Mihai's answer looks superficially fine, but falls down somewhat in concurrent operation.

Two concurrent UPDATEs can pick the same row (which in his example has used_flag = FALSE). One of them will get the lock and proceed. The other will wait until the 1st runs and commits. When the commit occurs the second update will then get the lock, re-check its condition, find no rows match any more, and do nothing. Thus, it's possible - in fact highly likely - for all but one of a set of concurrent updates to return an empty set.
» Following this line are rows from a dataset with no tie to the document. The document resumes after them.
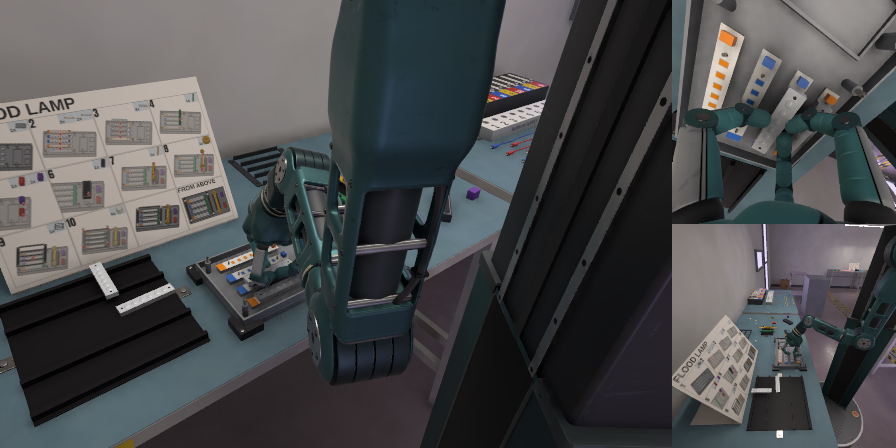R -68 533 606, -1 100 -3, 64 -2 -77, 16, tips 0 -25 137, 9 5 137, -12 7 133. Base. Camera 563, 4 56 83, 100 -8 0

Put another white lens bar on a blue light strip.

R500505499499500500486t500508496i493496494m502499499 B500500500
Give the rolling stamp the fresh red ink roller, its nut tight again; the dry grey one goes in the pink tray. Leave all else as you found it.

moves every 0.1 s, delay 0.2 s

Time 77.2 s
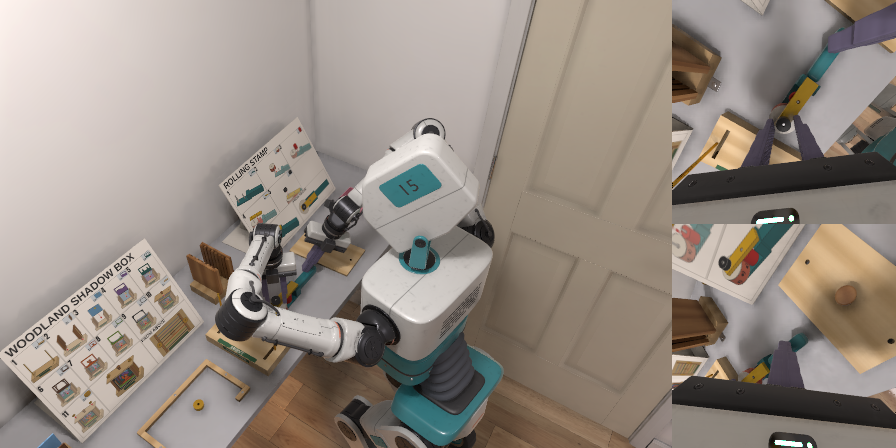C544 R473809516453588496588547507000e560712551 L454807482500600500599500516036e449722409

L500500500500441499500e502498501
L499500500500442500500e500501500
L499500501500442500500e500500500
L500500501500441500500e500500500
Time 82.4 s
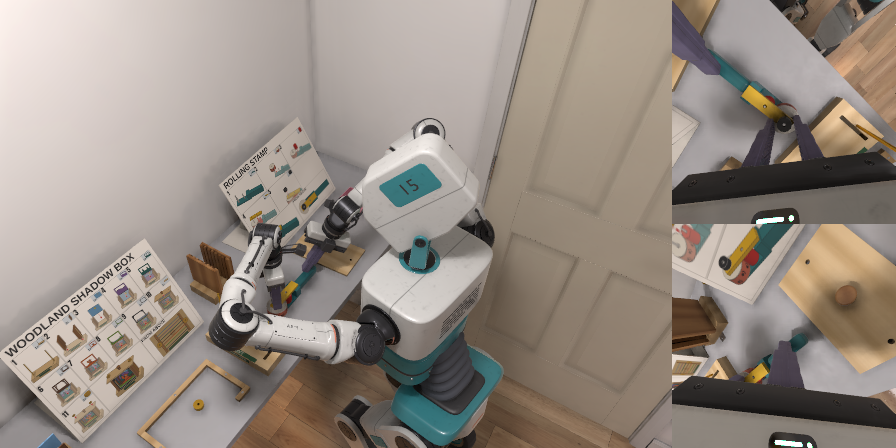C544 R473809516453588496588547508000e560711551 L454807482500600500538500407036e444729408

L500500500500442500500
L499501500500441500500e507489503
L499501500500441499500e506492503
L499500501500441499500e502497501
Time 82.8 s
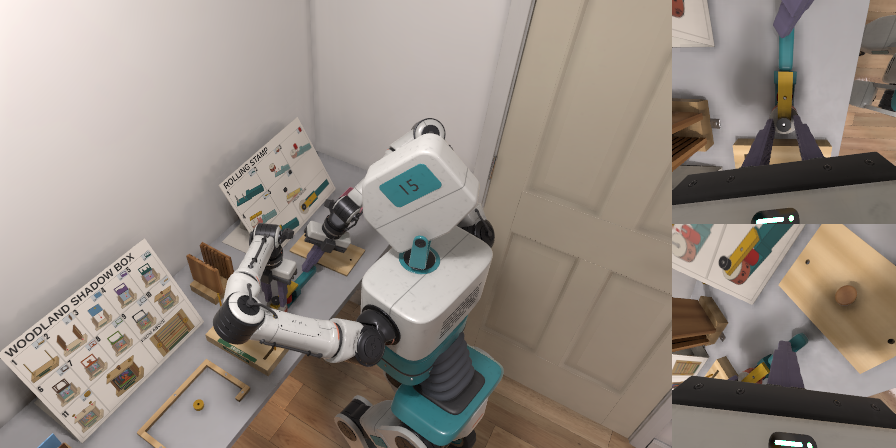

In READ COMMITTED mode you can still get decent results, roughly equivalent to a single session looping over the UPDATE continuously. In SERIALIZABLE mode it'll fail hopelessly. Try it; here's the setup:

CREATE TABLE paths (
    used_flag boolean not null default 'f',
    when_entered timestamptz not null default current_timestamp,
    data text not null
);

INSERT INTO paths (data) VALUES
('aa'),('bb'),('cc'),('dd');

and here's the demo. Try with three concurrent sessions, following along step by step. Do it once in READ COMMITTED then again with all sessions SERIALIZABLE by using BEGIN ISOLATION LEVEL SERIALIZABLE instead of plain BEGIN. Compare the results.

SESSION 1             SESSION2         SESSION 3

BEGIN;
                                       BEGIN;

UPDATE      paths
    SET     used_flag = TRUE
    WHERE   used_flag = FALSE
    RETURNING data;

                      BEGIN;

                      INSERT INTO
                      paths(data)
                      VALUES
                      ('ee'),('ff');      

                      COMMIT;               
                                       UPDATE      paths
                                           SET     used_flag = TRUE
                                           WHERE   used_flag = FALSE
                                           RETURNING data;


                      BEGIN;

                      INSERT INTO
                      paths(data)
                      VALUES
                      ('gg'),('hh');      

                      COMMIT;        

COMMIT;

In READ COMMITTED the first UPDATE succeeds and produces four rows. The second produces the remaining two ee and ff that were inserted and committed after the first update ran. gg and hh are not returned by the second update even though it actually executes after they're committed, because it's already selected its rows and is waiting on a lock by the time they're inserted.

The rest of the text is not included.